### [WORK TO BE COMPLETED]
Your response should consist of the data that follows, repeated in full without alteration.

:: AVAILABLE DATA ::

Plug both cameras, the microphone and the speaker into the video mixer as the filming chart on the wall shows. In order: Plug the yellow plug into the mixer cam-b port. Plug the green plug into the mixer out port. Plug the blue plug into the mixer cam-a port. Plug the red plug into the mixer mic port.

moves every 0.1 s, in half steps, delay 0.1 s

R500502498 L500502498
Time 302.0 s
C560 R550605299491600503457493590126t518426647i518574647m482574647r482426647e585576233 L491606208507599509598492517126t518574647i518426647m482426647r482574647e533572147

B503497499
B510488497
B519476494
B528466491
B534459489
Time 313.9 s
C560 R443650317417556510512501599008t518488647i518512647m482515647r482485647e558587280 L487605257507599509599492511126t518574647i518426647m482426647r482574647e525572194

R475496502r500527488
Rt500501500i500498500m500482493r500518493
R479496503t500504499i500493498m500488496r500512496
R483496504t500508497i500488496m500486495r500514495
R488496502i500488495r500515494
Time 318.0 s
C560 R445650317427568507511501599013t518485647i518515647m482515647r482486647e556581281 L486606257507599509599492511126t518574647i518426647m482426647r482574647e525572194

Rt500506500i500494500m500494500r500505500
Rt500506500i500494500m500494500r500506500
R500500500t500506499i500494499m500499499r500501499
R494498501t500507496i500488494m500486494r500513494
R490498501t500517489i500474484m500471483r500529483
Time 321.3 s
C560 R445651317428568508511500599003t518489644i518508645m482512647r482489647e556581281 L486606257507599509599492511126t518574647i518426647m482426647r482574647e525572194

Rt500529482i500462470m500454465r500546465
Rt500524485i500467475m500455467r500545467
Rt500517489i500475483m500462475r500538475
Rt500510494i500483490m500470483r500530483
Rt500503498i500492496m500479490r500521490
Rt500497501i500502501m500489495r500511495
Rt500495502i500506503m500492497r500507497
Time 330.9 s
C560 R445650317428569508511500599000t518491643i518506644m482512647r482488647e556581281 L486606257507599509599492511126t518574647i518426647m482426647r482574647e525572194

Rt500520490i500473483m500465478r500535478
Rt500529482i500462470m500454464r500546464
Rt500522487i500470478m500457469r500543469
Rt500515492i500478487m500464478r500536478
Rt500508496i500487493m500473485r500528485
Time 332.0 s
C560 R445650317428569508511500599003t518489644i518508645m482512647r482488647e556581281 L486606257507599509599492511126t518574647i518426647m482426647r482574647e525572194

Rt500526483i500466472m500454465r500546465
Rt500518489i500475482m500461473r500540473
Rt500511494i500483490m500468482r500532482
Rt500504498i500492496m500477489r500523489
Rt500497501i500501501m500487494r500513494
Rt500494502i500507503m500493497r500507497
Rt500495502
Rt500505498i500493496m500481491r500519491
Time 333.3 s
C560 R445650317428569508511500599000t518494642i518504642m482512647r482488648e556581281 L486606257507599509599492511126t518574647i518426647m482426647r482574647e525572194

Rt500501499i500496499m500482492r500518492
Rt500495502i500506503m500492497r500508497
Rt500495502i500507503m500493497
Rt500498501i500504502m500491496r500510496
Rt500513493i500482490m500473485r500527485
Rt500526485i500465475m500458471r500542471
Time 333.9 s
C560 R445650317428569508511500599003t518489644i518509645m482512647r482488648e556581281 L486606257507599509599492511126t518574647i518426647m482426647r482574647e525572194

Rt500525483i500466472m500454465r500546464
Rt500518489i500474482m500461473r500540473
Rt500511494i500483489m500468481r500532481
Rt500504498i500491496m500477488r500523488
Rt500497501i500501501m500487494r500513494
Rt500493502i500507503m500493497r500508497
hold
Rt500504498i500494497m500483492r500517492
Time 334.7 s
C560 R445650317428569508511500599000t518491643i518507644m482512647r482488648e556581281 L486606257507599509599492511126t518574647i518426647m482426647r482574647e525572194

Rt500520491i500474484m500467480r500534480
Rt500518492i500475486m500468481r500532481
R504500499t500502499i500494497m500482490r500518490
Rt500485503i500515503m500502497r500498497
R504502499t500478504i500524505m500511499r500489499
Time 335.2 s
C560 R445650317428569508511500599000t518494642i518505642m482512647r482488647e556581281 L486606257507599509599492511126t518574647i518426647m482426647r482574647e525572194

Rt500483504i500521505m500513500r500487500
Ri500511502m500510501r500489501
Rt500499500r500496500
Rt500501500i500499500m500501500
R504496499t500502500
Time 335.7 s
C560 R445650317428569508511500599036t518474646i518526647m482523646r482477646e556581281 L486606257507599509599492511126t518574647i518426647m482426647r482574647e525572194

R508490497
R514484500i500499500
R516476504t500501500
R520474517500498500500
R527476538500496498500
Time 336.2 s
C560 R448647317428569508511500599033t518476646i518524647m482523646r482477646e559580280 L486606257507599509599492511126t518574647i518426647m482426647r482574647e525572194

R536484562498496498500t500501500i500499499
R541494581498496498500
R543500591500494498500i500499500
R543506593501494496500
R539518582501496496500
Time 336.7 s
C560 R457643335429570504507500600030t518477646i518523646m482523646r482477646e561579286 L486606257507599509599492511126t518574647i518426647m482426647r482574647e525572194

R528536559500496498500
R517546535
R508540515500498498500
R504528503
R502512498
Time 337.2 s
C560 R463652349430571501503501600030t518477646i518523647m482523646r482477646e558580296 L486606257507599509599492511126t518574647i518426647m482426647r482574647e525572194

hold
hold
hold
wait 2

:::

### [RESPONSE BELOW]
Plug both cameras, the microphone and the speaker into the video mixer as the filming chart on the wall shows. In order: Plug the yellow plug into the mixer cam-b port. Plug the green plug into the mixer out port. Plug the blue plug into the mixer cam-a port. Plug the red plug into the mixer mic port.

moves every 0.1 s, in half steps, delay 0.1 s

R500502498 L500502498
Time 302.0 s
C560 R550605299491600503457493590126t518426647i518574647m482574647r482426647e585576233 L491606208507599509598492517126t518574647i518426647m482426647r482574647e533572147

B503497499
B510488497
B519476494
B528466491
B534459489
Time 313.9 s
C560 R443650317417556510512501599008t518488647i518512647m482515647r482485647e558587280 L487605257507599509599492511126t518574647i518426647m482426647r482574647e525572194

R475496502r500527488
Rt500501500i500498500m500482493r500518493
R479496503t500504499i500493498m500488496r500512496
R483496504t500508497i500488496m500486495r500514495
R488496502i500488495r500515494
Time 318.0 s
C560 R445650317427568507511501599013t518485647i518515647m482515647r482486647e556581281 L486606257507599509599492511126t518574647i518426647m482426647r482574647e525572194

Rt500506500i500494500m500494500r500505500
Rt500506500i500494500m500494500r500506500
R500500500t500506499i500494499m500499499r500501499
R494498501t500507496i500488494m500486494r500513494
R490498501t500517489i500474484m500471483r500529483
Time 321.3 s
C560 R445651317428568508511500599003t518489644i518508645m482512647r482489647e556581281 L486606257507599509599492511126t518574647i518426647m482426647r482574647e525572194

Rt500529482i500462470m500454465r500546465
Rt500524485i500467475m500455467r500545467
Rt500517489i500475483m500462475r500538475
Rt500510494i500483490m500470483r500530483
Rt500503498i500492496m500479490r500521490
Rt500497501i500502501m500489495r500511495
Rt500495502i500506503m500492497r500507497
Time 330.9 s
C560 R445650317428569508511500599000t518491643i518506644m482512647r482488647e556581281 L486606257507599509599492511126t518574647i518426647m482426647r482574647e525572194

Rt500520490i500473483m500465478r500535478
Rt500529482i500462470m500454464r500546464
Rt500522487i500470478m500457469r500543469
Rt500515492i500478487m500464478r500536478
Rt500508496i500487493m500473485r500528485
Time 332.0 s
C560 R445650317428569508511500599003t518489644i518508645m482512647r482488647e556581281 L486606257507599509599492511126t518574647i518426647m482426647r482574647e525572194

Rt500526483i500466472m500454465r500546465
Rt500518489i500475482m500461473r500540473
Rt500511494i500483490m500468482r500532482
Rt500504498i500492496m500477489r500523489
Rt500497501i500501501m500487494r500513494
Rt500494502i500507503m500493497r500507497
Rt500495502
Rt500505498i500493496m500481491r500519491
Time 333.3 s
C560 R445650317428569508511500599000t518494642i518504642m482512647r482488648e556581281 L486606257507599509599492511126t518574647i518426647m482426647r482574647e525572194

Rt500501499i500496499m500482492r500518492
Rt500495502i500506503m500492497r500508497
Rt500495502i500507503m500493497
Rt500498501i500504502m500491496r500510496
Rt500513493i500482490m500473485r500527485
Rt500526485i500465475m500458471r500542471
Time 333.9 s
C560 R445650317428569508511500599003t518489644i518509645m482512647r482488648e556581281 L486606257507599509599492511126t518574647i518426647m482426647r482574647e525572194

Rt500525483i500466472m500454465r500546464
Rt500518489i500474482m500461473r500540473
Rt500511494i500483489m500468481r500532481
Rt500504498i500491496m500477488r500523488
Rt500497501i500501501m500487494r500513494
Rt500493502i500507503m500493497r500508497
hold
Rt500504498i500494497m500483492r500517492
Time 334.7 s
C560 R445650317428569508511500599000t518491643i518507644m482512647r482488648e556581281 L486606257507599509599492511126t518574647i518426647m482426647r482574647e525572194

Rt500520491i500474484m500467480r500534480
Rt500518492i500475486m500468481r500532481
R504500499t500502499i500494497m500482490r500518490
Rt500485503i500515503m500502497r500498497
R504502499t500478504i500524505m500511499r500489499
Time 335.2 s
C560 R445650317428569508511500599000t518494642i518505642m482512647r482488647e556581281 L486606257507599509599492511126t518574647i518426647m482426647r482574647e525572194

Rt500483504i500521505m500513500r500487500
Ri500511502m500510501r500489501
Rt500499500r500496500
Rt500501500i500499500m500501500
R504496499t500502500
Time 335.7 s
C560 R445650317428569508511500599036t518474646i518526647m482523646r482477646e556581281 L486606257507599509599492511126t518574647i518426647m482426647r482574647e525572194

R508490497
R514484500i500499500
R516476504t500501500
R520474517500498500500
R527476538500496498500
Time 336.2 s
C560 R448647317428569508511500599033t518476646i518524647m482523646r482477646e559580280 L486606257507599509599492511126t518574647i518426647m482426647r482574647e525572194

R536484562498496498500t500501500i500499499
R541494581498496498500
R543500591500494498500i500499500
R543506593501494496500
R539518582501496496500
Time 336.7 s
C560 R457643335429570504507500600030t518477646i518523646m482523646r482477646e561579286 L486606257507599509599492511126t518574647i518426647m482426647r482574647e525572194

R528536559500496498500
R517546535
R508540515500498498500
R504528503
R502512498
Time 337.2 s
C560 R463652349430571501503501600030t518477646i518523647m482523646r482477646e558580296 L486606257507599509599492511126t518574647i518426647m482426647r482574647e525572194

hold
hold
hold
wait 2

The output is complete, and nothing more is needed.